Question

Cold air at \(5^{\circ} \mathrm{C}\) enters a 12 -cm-diameter, 20 -m-long isothermal pipe at a velocity of \(2.5 \mathrm{~m} / \mathrm{s}\) and leaves at \(19^{\circ} \mathrm{C}\). Estimate the surface temperature of the pipe.

Short answer

Based on the given information and calculated heat transfer rate, we can estimate the surface temperature of the pipe to be approximately equal to the final temperature of the air, which is \(19^{\circ} \mathrm{C}\).

Step-by-step solution

Calculate the area of the pipe

We can find the area of the pipe using the formula for the surface area of a cylinder (ignoring the top and bottom caps) as follows: Area \(A = 2 \pi r L\) where \(r\) is the radius of the pipe (half of the diameter) and \(L\) is the length of the pipe. Given the diameter of the pipe as \(12\,\text{cm}\), its radius is \(r = 6\,\text{cm}\). Also, the length is given as \(L = 20\,\text{m}\). Remember to convert \(r\) from centimeters to meters: \(r = 0.06\,\text{m}\).
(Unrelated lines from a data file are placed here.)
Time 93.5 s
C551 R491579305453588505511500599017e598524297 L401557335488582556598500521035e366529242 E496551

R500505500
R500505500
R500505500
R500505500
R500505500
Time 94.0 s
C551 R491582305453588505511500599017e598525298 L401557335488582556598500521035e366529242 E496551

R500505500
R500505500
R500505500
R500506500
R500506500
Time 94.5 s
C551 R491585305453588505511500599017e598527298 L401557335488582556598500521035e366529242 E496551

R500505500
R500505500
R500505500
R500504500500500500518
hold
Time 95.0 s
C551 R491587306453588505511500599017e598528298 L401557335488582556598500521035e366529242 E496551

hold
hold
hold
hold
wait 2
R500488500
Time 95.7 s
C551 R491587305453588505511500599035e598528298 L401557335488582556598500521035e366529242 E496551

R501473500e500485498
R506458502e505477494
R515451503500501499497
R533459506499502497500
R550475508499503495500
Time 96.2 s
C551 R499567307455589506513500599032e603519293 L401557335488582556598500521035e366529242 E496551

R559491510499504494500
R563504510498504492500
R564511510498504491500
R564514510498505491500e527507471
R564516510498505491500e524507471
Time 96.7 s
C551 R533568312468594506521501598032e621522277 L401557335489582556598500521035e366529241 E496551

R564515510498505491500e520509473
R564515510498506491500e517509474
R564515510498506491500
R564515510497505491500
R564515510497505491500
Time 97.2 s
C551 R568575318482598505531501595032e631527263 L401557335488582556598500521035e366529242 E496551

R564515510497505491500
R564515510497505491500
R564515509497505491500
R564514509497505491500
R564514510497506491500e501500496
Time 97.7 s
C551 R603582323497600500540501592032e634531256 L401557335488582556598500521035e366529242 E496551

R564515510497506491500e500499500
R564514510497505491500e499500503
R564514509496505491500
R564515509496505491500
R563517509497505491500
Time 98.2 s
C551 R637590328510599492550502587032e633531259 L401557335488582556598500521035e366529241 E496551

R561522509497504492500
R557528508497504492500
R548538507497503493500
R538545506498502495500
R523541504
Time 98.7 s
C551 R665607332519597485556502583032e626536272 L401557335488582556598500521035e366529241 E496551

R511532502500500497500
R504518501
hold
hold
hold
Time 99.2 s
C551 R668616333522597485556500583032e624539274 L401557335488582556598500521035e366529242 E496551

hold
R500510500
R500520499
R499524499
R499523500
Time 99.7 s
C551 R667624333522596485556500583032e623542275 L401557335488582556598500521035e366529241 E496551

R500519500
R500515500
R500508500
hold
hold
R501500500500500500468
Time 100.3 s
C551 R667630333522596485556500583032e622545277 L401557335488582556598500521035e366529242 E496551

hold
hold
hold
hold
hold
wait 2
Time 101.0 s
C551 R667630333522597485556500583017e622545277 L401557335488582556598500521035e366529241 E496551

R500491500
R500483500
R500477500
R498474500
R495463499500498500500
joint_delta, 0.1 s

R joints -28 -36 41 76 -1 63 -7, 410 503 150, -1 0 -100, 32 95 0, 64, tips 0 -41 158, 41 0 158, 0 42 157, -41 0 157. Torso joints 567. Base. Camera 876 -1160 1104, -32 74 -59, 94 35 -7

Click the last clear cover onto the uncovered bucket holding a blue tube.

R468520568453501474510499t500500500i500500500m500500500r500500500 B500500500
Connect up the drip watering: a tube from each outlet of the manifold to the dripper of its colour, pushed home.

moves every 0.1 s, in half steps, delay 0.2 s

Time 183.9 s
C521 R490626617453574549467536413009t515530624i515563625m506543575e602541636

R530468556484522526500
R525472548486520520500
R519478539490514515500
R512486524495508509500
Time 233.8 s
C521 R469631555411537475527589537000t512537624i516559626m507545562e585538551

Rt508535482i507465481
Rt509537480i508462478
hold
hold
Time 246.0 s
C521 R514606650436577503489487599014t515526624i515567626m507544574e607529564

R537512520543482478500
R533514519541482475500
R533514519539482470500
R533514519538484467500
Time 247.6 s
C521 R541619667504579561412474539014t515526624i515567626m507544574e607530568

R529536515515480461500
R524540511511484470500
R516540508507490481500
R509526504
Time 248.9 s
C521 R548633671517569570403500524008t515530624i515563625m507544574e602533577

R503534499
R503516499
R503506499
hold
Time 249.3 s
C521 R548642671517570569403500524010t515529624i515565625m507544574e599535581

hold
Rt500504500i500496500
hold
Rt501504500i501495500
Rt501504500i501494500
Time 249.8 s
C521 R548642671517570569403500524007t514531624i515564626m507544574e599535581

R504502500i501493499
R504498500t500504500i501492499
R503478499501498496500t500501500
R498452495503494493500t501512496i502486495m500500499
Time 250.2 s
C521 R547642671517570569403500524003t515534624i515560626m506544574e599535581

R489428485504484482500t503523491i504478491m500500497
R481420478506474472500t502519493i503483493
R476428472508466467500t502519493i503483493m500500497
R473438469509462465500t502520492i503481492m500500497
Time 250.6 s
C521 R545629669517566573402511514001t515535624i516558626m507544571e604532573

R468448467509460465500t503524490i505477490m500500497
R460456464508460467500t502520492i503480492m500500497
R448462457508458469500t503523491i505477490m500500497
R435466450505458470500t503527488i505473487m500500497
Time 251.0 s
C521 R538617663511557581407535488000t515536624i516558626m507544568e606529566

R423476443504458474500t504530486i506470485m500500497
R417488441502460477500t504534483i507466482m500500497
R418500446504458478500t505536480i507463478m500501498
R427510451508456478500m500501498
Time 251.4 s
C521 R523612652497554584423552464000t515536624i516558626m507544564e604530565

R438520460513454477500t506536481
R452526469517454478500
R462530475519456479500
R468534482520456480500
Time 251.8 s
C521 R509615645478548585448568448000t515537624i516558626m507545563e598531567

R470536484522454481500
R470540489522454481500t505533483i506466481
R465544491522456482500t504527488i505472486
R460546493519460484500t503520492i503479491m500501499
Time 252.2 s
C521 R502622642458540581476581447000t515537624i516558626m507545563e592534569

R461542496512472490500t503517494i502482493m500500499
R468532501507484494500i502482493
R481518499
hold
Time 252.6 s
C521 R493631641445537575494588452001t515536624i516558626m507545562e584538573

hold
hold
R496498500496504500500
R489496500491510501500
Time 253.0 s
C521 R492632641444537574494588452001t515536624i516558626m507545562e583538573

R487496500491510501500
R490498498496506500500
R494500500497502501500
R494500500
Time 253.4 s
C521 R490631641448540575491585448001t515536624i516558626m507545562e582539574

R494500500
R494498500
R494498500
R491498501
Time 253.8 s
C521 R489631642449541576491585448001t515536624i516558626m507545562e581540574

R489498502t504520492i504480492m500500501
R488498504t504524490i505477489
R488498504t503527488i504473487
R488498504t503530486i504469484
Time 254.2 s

Now we can calculate the area: \(A = 2 \pi (0.06\,\text{m})(20\,\text{m}) \approx 7.54\,\text{m}^2\)

Assume a value for the heat transfer coefficient (h)

Since we do not have information about the air's properties or the pipe's material, we can assume a value for the heat transfer coefficient (h) for gases: \(h = 25\,\text{W} / \text{m}^2 \text{K}\)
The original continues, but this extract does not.